Tampouco cabe a aplicação analógica da Portaria ao caso concreto. Com efeito, a finalidade da norma que protege populações acometidas por calamidade pública é de resguardar situações de extrema penúria, que
comprometem a própria sobrevivência física e biológica das pessoas afetadas, o que justificaria a alocação dos valores a serem recolhidos a título de tributo para despesas com o mínimo existencial, é dizer: víveres, moradia,
vestimentas e mesmo o funeral de familiares, por exemplo.
Nesse sentido, o estado de calamidade pública provocado pelo vírus Covid-19 atinge horizontalmente a todos, mas em graus distintos, motivo pelo qual aplicar analogicamente uma portaria de forma indistinta a
todas as sociedades empresárias que se arvorem nos direitos conferidos pela norma contraria o próprio fundamento da analogia: aplicar a mesma norma a pessoas que materialmente encontram-se na mesma situação fática e
jurídica.
Portanto, nesse cenário, não sendo a norma apontada como fundamento legal para o direito pleiteado, não se pode falar em perfeita subsunção do fato à norma.

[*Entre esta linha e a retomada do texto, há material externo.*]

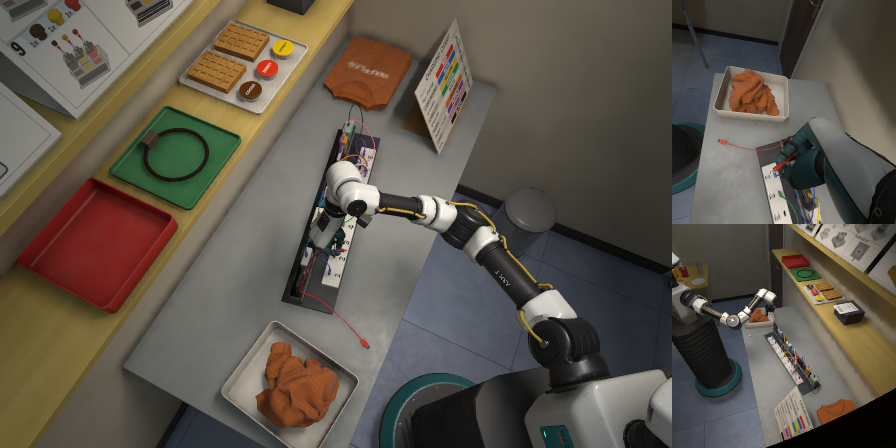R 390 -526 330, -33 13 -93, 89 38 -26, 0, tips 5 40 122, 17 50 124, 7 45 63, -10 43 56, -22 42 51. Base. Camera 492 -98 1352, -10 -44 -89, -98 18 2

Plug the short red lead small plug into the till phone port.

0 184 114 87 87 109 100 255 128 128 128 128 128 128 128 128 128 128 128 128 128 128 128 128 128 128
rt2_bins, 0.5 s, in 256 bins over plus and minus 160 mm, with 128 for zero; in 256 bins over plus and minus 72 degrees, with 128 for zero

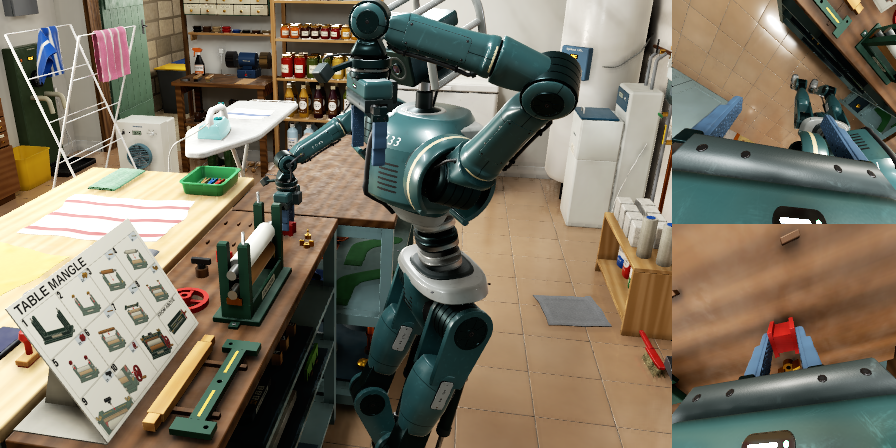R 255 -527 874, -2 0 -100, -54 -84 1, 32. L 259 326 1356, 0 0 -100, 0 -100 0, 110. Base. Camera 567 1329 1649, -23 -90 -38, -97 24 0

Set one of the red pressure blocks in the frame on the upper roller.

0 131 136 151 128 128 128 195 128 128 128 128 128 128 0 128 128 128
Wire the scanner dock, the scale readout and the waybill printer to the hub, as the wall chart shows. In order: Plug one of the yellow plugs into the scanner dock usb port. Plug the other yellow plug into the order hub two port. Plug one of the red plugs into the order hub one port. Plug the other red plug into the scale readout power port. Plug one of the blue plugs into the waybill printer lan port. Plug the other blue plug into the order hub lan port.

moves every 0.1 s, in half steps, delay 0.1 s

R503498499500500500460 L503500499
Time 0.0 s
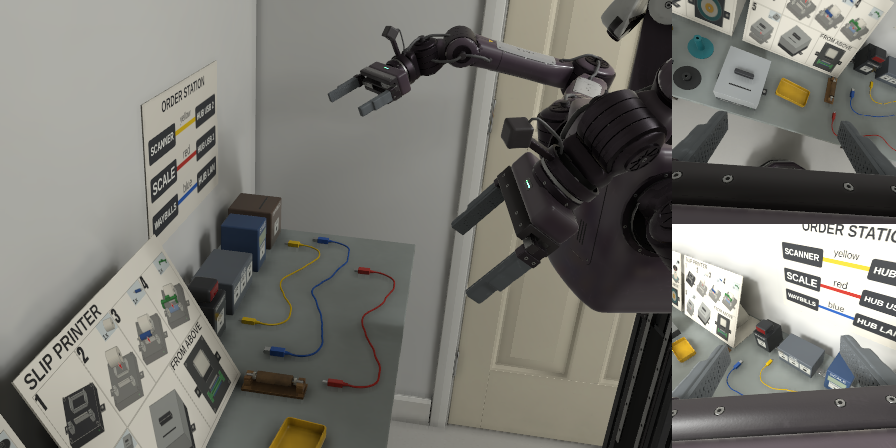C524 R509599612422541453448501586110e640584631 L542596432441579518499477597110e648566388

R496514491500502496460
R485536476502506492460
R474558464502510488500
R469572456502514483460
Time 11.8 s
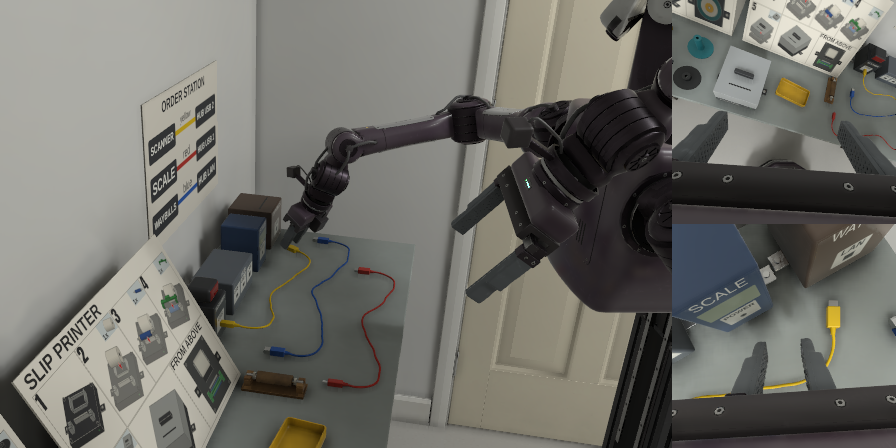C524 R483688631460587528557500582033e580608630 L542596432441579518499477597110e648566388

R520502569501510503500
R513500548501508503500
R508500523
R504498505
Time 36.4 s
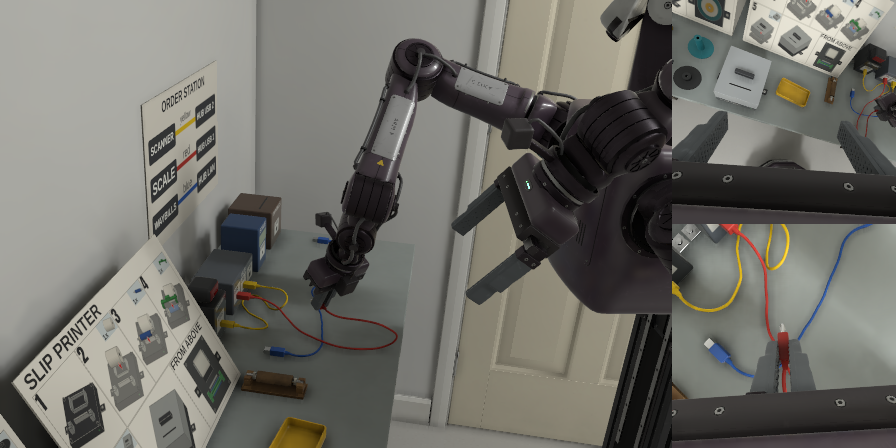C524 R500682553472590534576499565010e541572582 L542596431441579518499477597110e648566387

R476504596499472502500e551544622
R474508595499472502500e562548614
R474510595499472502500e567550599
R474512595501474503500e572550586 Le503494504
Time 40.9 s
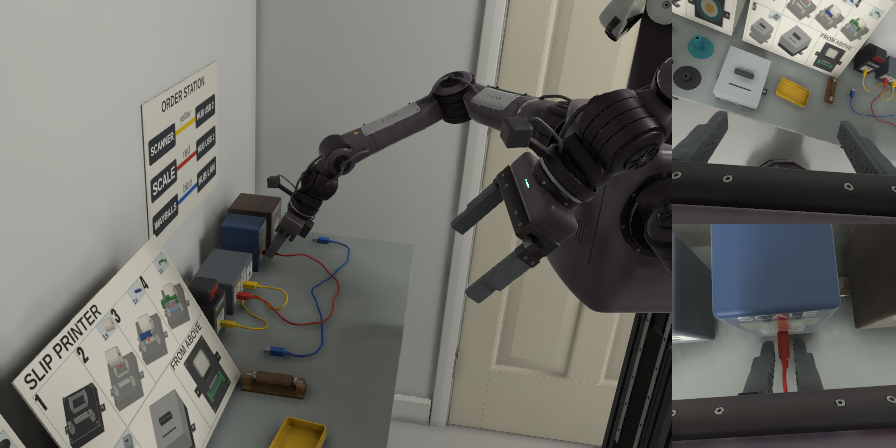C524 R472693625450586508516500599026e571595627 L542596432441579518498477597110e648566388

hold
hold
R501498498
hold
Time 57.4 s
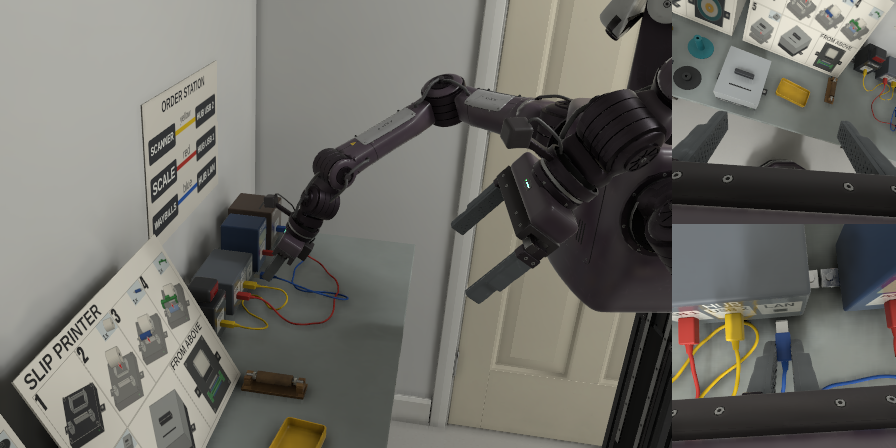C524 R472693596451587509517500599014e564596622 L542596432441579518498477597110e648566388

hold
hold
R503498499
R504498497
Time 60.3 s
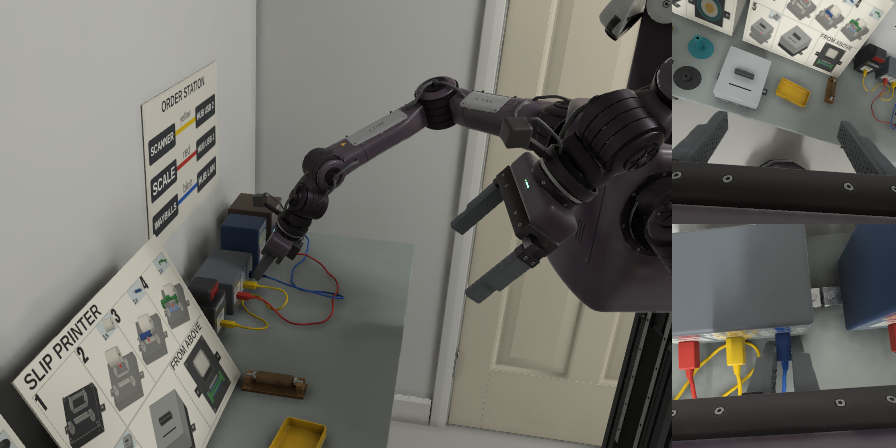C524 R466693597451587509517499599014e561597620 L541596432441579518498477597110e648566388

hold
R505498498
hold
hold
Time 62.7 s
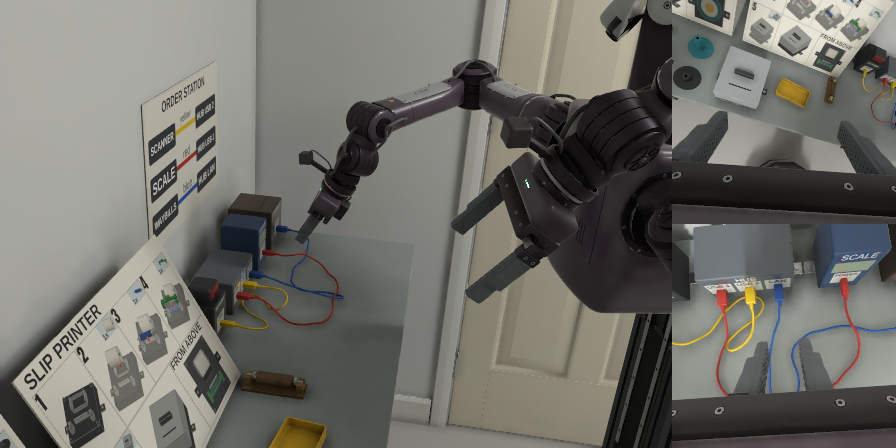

Ainda, cabe observar que o funcionamento de fato da atividade empresária da parte impetrante neste momento não está a depender do deferimento deste pedido, na medida em que o não recolhimento de tributos,
caso venha a ocorrer, não impede de pronto, per se stante, a continuidade das atividades empresariais. Antes, dará ensejo a cobranças futuras dos valores impagos, caso não sobrevenha norma geral e abstrata que ampare a
pretensão mandamental, de interesse de grande parcela das pessoas jurídicas submetidas ao poder tributante do Estado brasileiro.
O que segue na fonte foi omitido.